Mid-City residents rally for Normal Heights dog park

Posted: February 13th, 2015 | Communities, Feature, Normal Heights, Pets, Top Story | 1 Comment

By Catherine Spearnak

Ryan Zellers is so adamant Normal Heights needs a dog park that he spoke in favor of it before the San Diego City Council, and he doesn’t even have a dog.

Zellers will get to exercise his support at noon this Sunday when the Normal Heights Community Association (NHCA) holds its first Mid-City Unleashed rally for an off-leash dog park in Normal Heights.

“The dog park would be the closest park for one-sixth of the licensed dogs in the city,” said Ron Ferrero-Pham, president of the association. The park would be the city’s 16th leash-free park. The total combined population for all the Mid-City communities, which could benefit from the park expansion, is approximately 144,000 residents.


Ron Ferrero-Pham, the organizer behind Mid-City Unleashed, stands with his boxer, Daisy, in Ward Canyon Park, where he and other locals hope will soon include an off-leash dog park. (Photo by Hutton Marshall)

The park is actually the expansion of the Ward Canyon Neighborhood Park, located on Adams Avenue near the border between Kensington and Normal Heights at the I-15. The park would serve the neighborhoods of Normal Heights, Kensington, City Heights, Talmadge and even Mission Gorge, which currently has no dog park. As it stands, the two closest dog parks to the proposed park are at Morley Field in Balboa Park and Grape Street Park in South Park.

Five hundred to 700 supporters are expected at the rally, set for noon to 2 p.m. Sunday at Ward Canyon Park, Ferrero-Pham said.

“There has been a lot of buzz about it on social media,” he said.

The highlight of the rally may be an appearance and speech by Councilmember Todd Gloria, who will speak at 12:30. Gloria has requested $1.2 million for initial engineering and design plans to get the $7.9 million dog park off the ground.

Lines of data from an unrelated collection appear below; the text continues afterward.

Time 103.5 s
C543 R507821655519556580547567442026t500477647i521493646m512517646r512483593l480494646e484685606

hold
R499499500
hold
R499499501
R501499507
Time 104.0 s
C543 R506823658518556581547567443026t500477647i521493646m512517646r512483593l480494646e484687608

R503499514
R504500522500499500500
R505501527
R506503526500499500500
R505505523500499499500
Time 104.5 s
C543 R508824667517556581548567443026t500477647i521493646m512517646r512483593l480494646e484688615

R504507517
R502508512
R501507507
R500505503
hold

It would include a full basketball court, community center and community garden.

Gloria is optimistic that the amount will be approved by Mayor Kevin Faulconer’s office in June because the city’s budget environment is better than it has been in years.

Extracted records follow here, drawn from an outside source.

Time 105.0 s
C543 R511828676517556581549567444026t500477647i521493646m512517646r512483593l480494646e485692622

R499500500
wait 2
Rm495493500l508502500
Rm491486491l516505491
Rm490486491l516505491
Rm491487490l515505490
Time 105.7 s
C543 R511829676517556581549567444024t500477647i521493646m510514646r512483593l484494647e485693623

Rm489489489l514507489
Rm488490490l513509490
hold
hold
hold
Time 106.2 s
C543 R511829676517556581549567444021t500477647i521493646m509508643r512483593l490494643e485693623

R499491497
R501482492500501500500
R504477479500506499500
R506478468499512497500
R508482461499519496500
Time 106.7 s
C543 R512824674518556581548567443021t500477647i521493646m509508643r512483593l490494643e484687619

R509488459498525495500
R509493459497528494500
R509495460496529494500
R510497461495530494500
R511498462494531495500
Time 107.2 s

He also said the Normal Heights neighborhood’s support for the dog park will help the project gain traction, similar to the neighborhoods of Mission Valley and Skyline, which were able to get fire stations for their neighborhoods.

“When a community seizes upon a project, they can get it done,” Gloria said.

Ferrero-Pham will present Gloria with 1,200 signatures collected in Normal Heights from people supporting the dog park.

Normal Heights resident Martha Fuentes and her Maltese poodle, Sheba, plan to attend the rally, although she thinks Sheba won’t like all the other dogs at the proposed park. But she favors the park and thinks it will be a nice place to let the neighborhood dogs run loose and get exercise.

Dog owners in Normal Heights now set their dogs free at Adams and Franklin elementary schools. Parents especially don’t like it because their kids step in the dog aftermath.

“So there are really a lot of people interested in this park besides dog owners,” Ferrero-Pham said.

The drive for the dog park and Ward Canyon Park expansion is led by residents themselves, said Normal Heights Community Planning Group Chair Caroline McKeown.

“We’re just so pleased the community association has taken this over with their grassroots efforts,” she said.

The goal now is to get the park funded by the City Council, which she said is Gloria’s job. Supporters need to be loud, get on social media and go to council meetings, she said. Getting Gloria’s input was a major victory for moving forward with the park, she said.

“That’s a huge step for us because it hasn’t been on his wish list before,” McKeown said.

The park expansion would have some other benefits for the community, said Zeller, one dog park supporter who has no dog. He is also a member of the planning group. Traffic on the I-15 off ramp at Adams Avenue would be slightly rerouted, removing one traffic light.

“The smoother traffic flow that will occur from the elimination of the signal and the extension of two lanes for the off ramp should improve flow and safety, especially in periods of heavy traffic,” Zeller said.

Free live music will be offered by Gloria Aparicio. The San Diego Humane Society will have an adopt-a-pet booth, and Petco and Banfield animal care will be offering free goodie bags for those attending, Ferrero-Pham said. Free water and popcorn will be available, and of course dogs are welcome.

—Contact Catherine Spearnak at

One Comments

  1. Rosie J says:

    What an asset a dog park would be to the area! Having grown up in Normal Heights, I would have loved to have had an off-leash place to take my doggies, so that they could run free. Incorperating this within a neighborhood park only makes for a win-win situation for the residents of the 5 nearby areas.
    I now reside in in Santa Barbara, CA. We have a lovely neighborhood park with an attached dog park, which serves many pooches and their owners.
    I ask the San Diego City Council to go for it!